Jonathan Cott calls the soundtrack album “a kind of beautiful, rough-hewn, mostly instrumental mantra album from the mythical Old West.” I’ll go along with that-it has a hypnotic soothing quality, quite different from most of Dylan’s recorded output but clearly an expression of a musical and even a spiritual place very meaningful to Dylan.
~Paul Williams (Bob Dylan Performing Artist I: The Early Years 1960-1973)

It is a largely instrumental album, with all the characteristic roughness and lack of polish that has kept Bob Dylan less palatable to mass easy-listening taste than infinitely less talented contemporaries such as Paul Simon or Paul McCartney. Though a very minor item in Dylan’s catalog, it is a finely atmospheric work, engaging in its own right and effective as a part of the movie it was written for. It also includes the original hit recording of the perennially popular ‘Knockin’ on Heaven’s Door’.
~Michael Gray (The Bob Dylan Encyclopedia)

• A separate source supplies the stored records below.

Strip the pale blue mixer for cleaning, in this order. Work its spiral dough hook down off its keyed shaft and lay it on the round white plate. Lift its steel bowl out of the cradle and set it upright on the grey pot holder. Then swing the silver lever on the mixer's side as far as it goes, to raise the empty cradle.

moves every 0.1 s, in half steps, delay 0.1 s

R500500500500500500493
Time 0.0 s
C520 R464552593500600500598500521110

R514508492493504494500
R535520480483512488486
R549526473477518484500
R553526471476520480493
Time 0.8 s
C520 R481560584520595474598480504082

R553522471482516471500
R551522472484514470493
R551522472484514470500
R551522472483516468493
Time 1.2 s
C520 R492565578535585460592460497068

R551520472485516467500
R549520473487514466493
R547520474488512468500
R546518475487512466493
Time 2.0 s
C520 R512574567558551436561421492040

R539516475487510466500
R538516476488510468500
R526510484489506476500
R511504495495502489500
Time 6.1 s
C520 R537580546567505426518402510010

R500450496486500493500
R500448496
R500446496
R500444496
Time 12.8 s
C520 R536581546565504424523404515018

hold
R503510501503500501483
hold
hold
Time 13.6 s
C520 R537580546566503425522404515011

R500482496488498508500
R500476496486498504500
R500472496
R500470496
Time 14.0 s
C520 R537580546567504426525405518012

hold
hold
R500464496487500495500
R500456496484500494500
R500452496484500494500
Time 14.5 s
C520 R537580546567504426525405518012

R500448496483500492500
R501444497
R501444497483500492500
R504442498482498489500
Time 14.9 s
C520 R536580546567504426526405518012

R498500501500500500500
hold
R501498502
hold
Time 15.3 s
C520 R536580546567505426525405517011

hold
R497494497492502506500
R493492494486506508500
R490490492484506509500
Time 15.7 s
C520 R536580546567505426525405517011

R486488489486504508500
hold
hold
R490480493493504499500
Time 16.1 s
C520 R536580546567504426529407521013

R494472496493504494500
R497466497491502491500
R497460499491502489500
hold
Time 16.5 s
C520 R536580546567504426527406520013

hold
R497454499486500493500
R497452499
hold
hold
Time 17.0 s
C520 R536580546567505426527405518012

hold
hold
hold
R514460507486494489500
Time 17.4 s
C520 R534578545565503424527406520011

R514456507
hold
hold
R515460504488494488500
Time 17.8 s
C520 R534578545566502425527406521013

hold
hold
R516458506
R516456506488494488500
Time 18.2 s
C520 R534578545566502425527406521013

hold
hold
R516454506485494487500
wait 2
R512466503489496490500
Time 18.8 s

At least the strings on this soundtrack are mostly plucked and strummed, rather than bowed en masse, but it’s still a soundtrack: two middling-to-excellent new Dylan songs, four good original Bobby voices, and a lot of Schmylan music. C+
~Robert Christgau (robertchristgau.com)

Track listing
All songs written by Bob Dylan.

Side one
“Main Title Theme (Billy)” — 6:07
“Cantina Theme (Workin’ for the Law)” — 2:57
“Billy 1” — 3:57
“Bunkhouse Theme” — 2:17
“River Theme” — 1:30

Side two
“Turkey Chase” — 3:34
“Knockin’ on Heaven’s Door” — 2:32
“Final Theme” — 5:23
“Billy 4” — 5:04
“Billy 7” — 2:10

Personnel

  • Bob Dylan — guitars, vocals, harmonica
  • Byron Berline — backing vocals, fiddle
  • Fred Katz, Ted Michel — cello
  • Gary Foster — recorder, flute
  • Carl Fortina — harmonium
  • Jolly Roger — banjo
  • Bruce Langhorne — acoustic guitar
  • Roger McGuinn — guitar
  • Carol Hunter — 12 string guitar, backing vocals
  • Booker T. Jones — bass guitar
  • Terry Paul — bass guitar and backing vocals
  • Jim Keltner — drums
  • Russ Kunkel — tambourine, bongos
  • Priscilla Jones, Brenda Patterson, Donna Weiss — backing vocals


-Egil

4 thoughts on “July 16: Bob Dylan released Pat Garrett & Billy the Kid in 1973”

  1. It embarrasses me that I never heard Billy till the movie The Royal Tenenbaums.